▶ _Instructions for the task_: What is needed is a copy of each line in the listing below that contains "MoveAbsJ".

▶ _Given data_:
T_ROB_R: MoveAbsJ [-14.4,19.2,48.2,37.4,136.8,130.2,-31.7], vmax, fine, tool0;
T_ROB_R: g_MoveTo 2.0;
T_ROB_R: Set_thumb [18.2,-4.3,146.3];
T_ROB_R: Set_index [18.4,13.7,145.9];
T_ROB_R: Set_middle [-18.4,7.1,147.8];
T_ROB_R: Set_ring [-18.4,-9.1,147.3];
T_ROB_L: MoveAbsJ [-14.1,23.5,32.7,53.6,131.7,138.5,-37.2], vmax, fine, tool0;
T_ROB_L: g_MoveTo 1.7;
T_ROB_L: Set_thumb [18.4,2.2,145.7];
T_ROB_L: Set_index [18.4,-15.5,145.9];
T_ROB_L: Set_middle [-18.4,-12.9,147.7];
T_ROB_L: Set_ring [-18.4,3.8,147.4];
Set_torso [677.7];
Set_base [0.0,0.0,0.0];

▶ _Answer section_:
T_ROB_R: MoveAbsJ [-14.4,19.2,48.2,37.4,136.8,130.2,-31.7], vmax, fine, tool0;
T_ROB_L: MoveAbsJ [-14.1,23.5,32.7,53.6,131.7,138.5,-37.2], vmax, fine, tool0;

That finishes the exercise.